Release v3.15.1

Release 3.15.1

- Fixed tags replacement in password
  reset notifications.
- Fixed openAPI specification for
  appId parameter.

Release v3.14.2

Release 3.14.2

- Fixed tags replacement in password
  reset notifications.
- Fixed openAPI specification for
  appId parameter.

Release v3.15.0

Release 3.15.0

- This version contains DB changes!
- This version contains LDAP schema changes!

Changes
-------
- Support pushing MFA related attributes to the LDAP.
- Support sponsoring membership for existing user
  or not yet sponsored member.
- Support sponsored member creation from CSV.
- Support date ranges when getting exising applications
  for VO/Group.
- Extended validity of account activation links
  to default 72 hours.
- Exclude group applications when rejecting "too old"
  unverified or not approved applications by the VO rules.
- Redefined workflow in Metacentrum registrations
  regarded to isCesnetEligibleLastSeen attribute.
- Do not request password reset on Metacentrum
  membership extension.
- Various fixes for parsing of displayName in registrar.
- Support VO atributes in new getHashedData() structures.
- Added getAllSponsoredMembers() to API.
- Added getAllSponsoredMembersAndTheirSponsors() to API.
- Added checks for password reset templates content.
- Allow calling getPerunStatus() on read-only instances.
- Updated version of OpenAPI generator.
- Added methods of MembersManager to OpenAPI.
- Updated Spring Boot to 2.4.1 and Spring to 5.3.2.
- Fixed parent of BanNotExistsException.

Release v3.14.1

Release 3.14.1

- This version contains LDAP schema update!

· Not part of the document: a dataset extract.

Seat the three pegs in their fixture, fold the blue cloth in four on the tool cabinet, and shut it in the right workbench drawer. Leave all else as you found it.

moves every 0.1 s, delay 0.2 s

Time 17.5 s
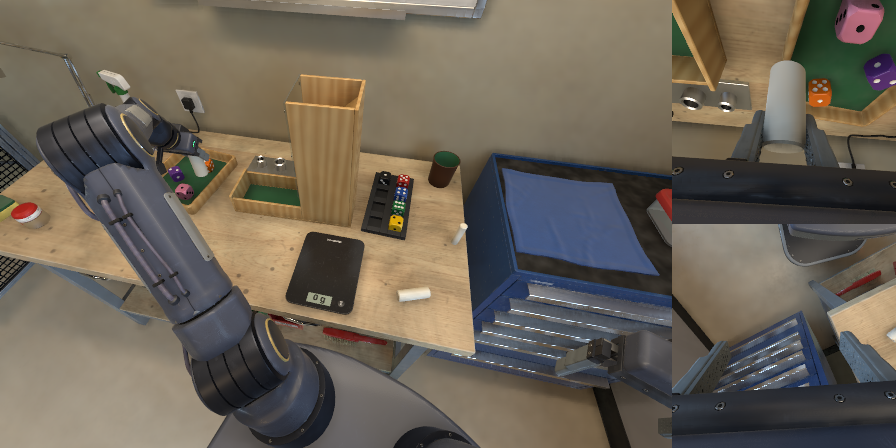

- Support UUID and MFA attributes in LDAP.
- Allow to call getPerunStatus() on read-only perun instances.
- Reworked Metacentrum registration workflow
  to properly support isCesnetEligibleLastSeen attribute.

Release v3.14.0

Release 3.14.0

- This version contains DB changes!
- This version requires JDK 15 to build and run.

Changes
-------
- Added new auditlogger component, which reads auditer log
  and writes it into syslog for Kibana to read it from there.
- New API for sending "account activation" message with
  link to (re)set new password.
- Support creating sponsored members from CSV.
- Prevent group name collisions on group updates.
- Sponsor can search vo members and send password reset mails.
- Group manager can search users to be added into his group
  and VO from perun if they have identity (UserExtSource)
  originating from ExtSources assigned on group.
- Support updating submitted registration forms (until
  approved or rejected).
- Added modules for GEANT login-namespace.
- Fix API for updateSponsorshipValidity().
- Fix (de)serialization of LocalDate in auditer messages.
- Added API to get entities by list of IDs.
- Added API to get entities by roles.
- Define main entity in RolesManagementRules.
- Added CLI for listing, setting and updating sponsored members.
- Fixed CLI for setting roles without complementary object.
- Support large attributes in getUsersByAttribute().

Release v3.13.3

Release 3.13.3

- Fixed deserialization of audit messages with LocalDate.
  We now use string instead.

Release v3.13.2

Release 3.13.2

- Added modules for geant login-namespace.

Release v3.13.1

Release 3.13.1

- Fixed reading of parameters in roles
  management methods to prevent usage
  of fake IDs and their relations.

Release v3.13.0

Release 3.13.0

- This version contains LDAP schema update.
- This version contains DB schema update.

- Support automatic application rejection after
  specified period of the time.
- Use shared mail configuration for registrar notifications.
- Ignore old "suspendedTo" Member property in API.
- Support filtering of results in getSponsoredMembers().
- Removed unused module login-namespace:kypo.
- Push new facility attributes to the LDAP.
- Fixed old DB changelog for 3.1.68.
- Added utility methods to convert existing sponsored
  users to sponsored members as we will remove sponsored
  users in the future.
- Fixed check on uniqe combination of sponsorship for
  sponsor and sponsored member. We throw exception when
  member is already sponsored.
- Added new serializer for reading data from Perun API
  named /jsonlite/. It ommits auditing properties like
  createdAt/By, modifieAt/By and some others.
- Methods getAdminGroups and getRichAdmins in AuthzResolver
  were reworked so it is possible to configure the acces rights.
- Fixed connection closed in pool of connections in LDAPc.
- Warn admin, that user has no mail filled for selected attribute,
  when sending password reset request to him.
- Updated Spring and Spring Boot.
- Validate members, when they become sponsored in the VO.
- Added methods to get role management rules for the new GUI.

Release v3.12.2

Release 3.12.2

- Ignore old "suspendedTo" property on API input.
- Fixed SQL for DB version 3.1.68.
- Test connection on borrow in connection pooling
  for LDAPc (when connecting to LDAP).